While the foundation primarily focuses on rural areas, its projects have sought to create ripple effects in cities such as the Shan State capital Taunggyi, where, according to the city administration office, water can only be supplied to 50 percent of the city’s population.
On a recent evening, people were queuing at the foundation’s community water taps that snake around the slopes of the capital’s Sein Pan and Shwe Taung quarters, where most of the city’s 8,000 residents live. Community leader-turned-Buddhist monk U Khemar Nanda remembers that, back in 2004, similar throngs of people would assemble at his monastery during the summer to retrieve water from the tap connected to a well.

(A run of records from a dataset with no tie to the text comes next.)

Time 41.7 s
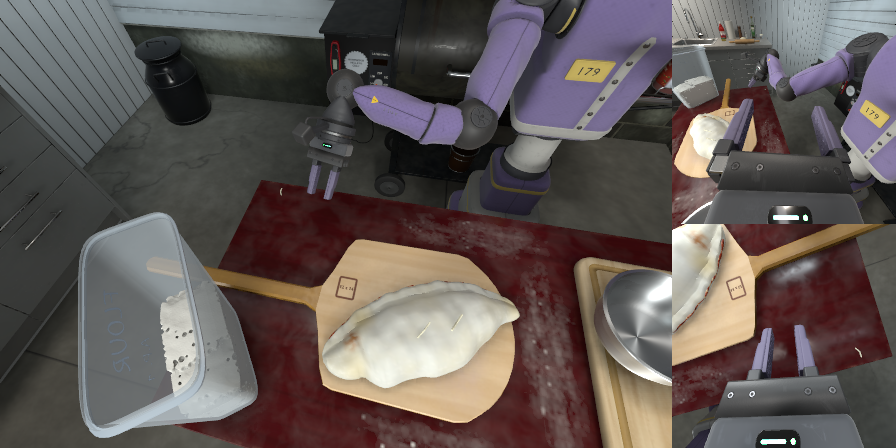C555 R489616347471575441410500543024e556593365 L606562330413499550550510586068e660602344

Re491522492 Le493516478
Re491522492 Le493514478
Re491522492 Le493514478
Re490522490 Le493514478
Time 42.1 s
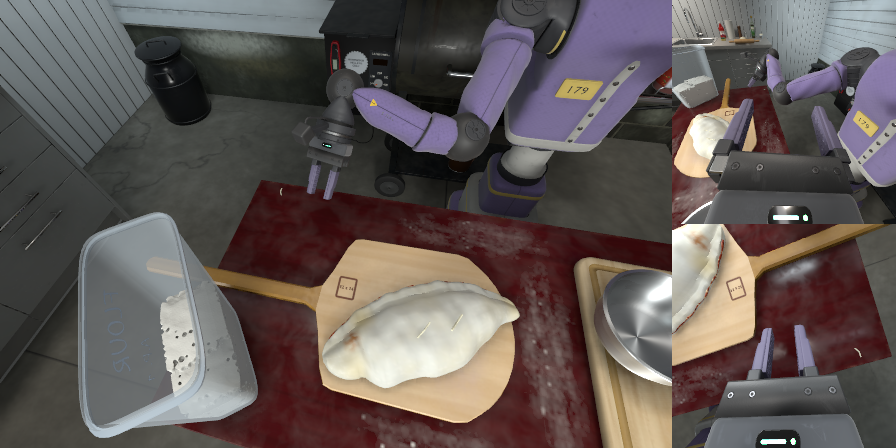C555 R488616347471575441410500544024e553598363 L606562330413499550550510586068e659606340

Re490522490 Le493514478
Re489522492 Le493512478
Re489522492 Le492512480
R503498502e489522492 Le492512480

Some 12 years later, that tap is now deserted. Since last year, the foundation has been pumping water up from the ground and into community water tanks, then distributing water from the reservoirs to people twice a day.
“This is a merit that these donors can be proud of for the rest of their lives. They did something really good for many people,” U Khemar Nanda said.
For Nang Lang Kham, this merit is tied to a sense of service to the community, which she said is in “the bloodline of KBZ.”
“A lack of interest in the community where you run your business doesn’t do any good. If you want to exist in that community, you yourself have to be in that community,” she said.